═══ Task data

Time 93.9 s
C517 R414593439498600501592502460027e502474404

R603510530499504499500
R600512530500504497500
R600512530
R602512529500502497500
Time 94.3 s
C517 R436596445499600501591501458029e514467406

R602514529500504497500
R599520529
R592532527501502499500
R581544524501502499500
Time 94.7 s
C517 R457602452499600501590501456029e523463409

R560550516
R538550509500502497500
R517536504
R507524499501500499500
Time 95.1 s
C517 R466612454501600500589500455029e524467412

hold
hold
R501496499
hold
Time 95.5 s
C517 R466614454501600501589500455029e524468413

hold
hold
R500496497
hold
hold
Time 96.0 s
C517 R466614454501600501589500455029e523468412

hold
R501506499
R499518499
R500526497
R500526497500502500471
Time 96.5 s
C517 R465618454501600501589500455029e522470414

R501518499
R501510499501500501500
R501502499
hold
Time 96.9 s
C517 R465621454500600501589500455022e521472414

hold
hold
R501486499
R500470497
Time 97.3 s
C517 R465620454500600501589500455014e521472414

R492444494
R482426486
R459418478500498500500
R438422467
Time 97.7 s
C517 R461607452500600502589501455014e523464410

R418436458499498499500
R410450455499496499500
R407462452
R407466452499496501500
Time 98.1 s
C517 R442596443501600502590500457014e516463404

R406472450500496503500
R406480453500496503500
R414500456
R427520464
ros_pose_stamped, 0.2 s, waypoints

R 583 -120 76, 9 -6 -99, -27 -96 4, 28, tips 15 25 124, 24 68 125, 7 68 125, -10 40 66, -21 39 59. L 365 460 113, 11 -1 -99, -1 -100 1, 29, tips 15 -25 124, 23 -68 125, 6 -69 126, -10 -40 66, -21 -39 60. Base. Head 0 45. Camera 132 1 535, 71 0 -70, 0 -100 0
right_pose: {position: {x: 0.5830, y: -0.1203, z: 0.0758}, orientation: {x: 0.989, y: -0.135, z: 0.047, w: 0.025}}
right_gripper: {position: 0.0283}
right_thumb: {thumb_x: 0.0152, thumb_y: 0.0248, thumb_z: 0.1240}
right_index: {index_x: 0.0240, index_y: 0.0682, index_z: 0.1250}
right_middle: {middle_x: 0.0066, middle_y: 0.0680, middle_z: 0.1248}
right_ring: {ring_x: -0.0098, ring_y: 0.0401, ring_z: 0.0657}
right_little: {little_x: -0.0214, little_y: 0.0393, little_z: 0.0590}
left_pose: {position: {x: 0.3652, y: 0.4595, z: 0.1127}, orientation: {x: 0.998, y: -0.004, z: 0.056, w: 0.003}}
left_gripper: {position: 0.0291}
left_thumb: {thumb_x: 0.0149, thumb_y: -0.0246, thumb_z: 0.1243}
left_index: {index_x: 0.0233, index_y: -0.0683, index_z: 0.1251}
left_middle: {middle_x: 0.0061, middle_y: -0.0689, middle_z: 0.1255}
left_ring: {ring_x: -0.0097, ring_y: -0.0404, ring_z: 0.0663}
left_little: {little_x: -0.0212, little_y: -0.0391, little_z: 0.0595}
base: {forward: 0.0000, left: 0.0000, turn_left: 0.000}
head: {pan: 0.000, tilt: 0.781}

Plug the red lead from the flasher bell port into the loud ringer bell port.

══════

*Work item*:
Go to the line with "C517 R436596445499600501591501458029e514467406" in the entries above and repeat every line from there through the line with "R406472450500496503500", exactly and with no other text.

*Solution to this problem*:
C517 R436596445499600501591501458029e514467406

R602514529500504497500
R599520529
R592532527501502499500
R581544524501502499500
Time 94.7 s
C517 R457602452499600501590501456029e523463409

R560550516
R538550509500502497500
R517536504
R507524499501500499500
Time 95.1 s
C517 R466612454501600500589500455029e524467412

hold
hold
R501496499
hold
Time 95.5 s
C517 R466614454501600501589500455029e524468413

hold
hold
R500496497
hold
hold
Time 96.0 s
C517 R466614454501600501589500455029e523468412

hold
R501506499
R499518499
R500526497
R500526497500502500471
Time 96.5 s
C517 R465618454501600501589500455029e522470414

R501518499
R501510499501500501500
R501502499
hold
Time 96.9 s
C517 R465621454500600501589500455022e521472414

hold
hold
R501486499
R500470497
Time 97.3 s
C517 R465620454500600501589500455014e521472414

R492444494
R482426486
R459418478500498500500
R438422467
Time 97.7 s
C517 R461607452500600502589501455014e523464410

R418436458499498499500
R410450455499496499500
R407462452
R407466452499496501500
Time 98.1 s
C517 R442596443501600502590500457014e516463404

R406472450500496503500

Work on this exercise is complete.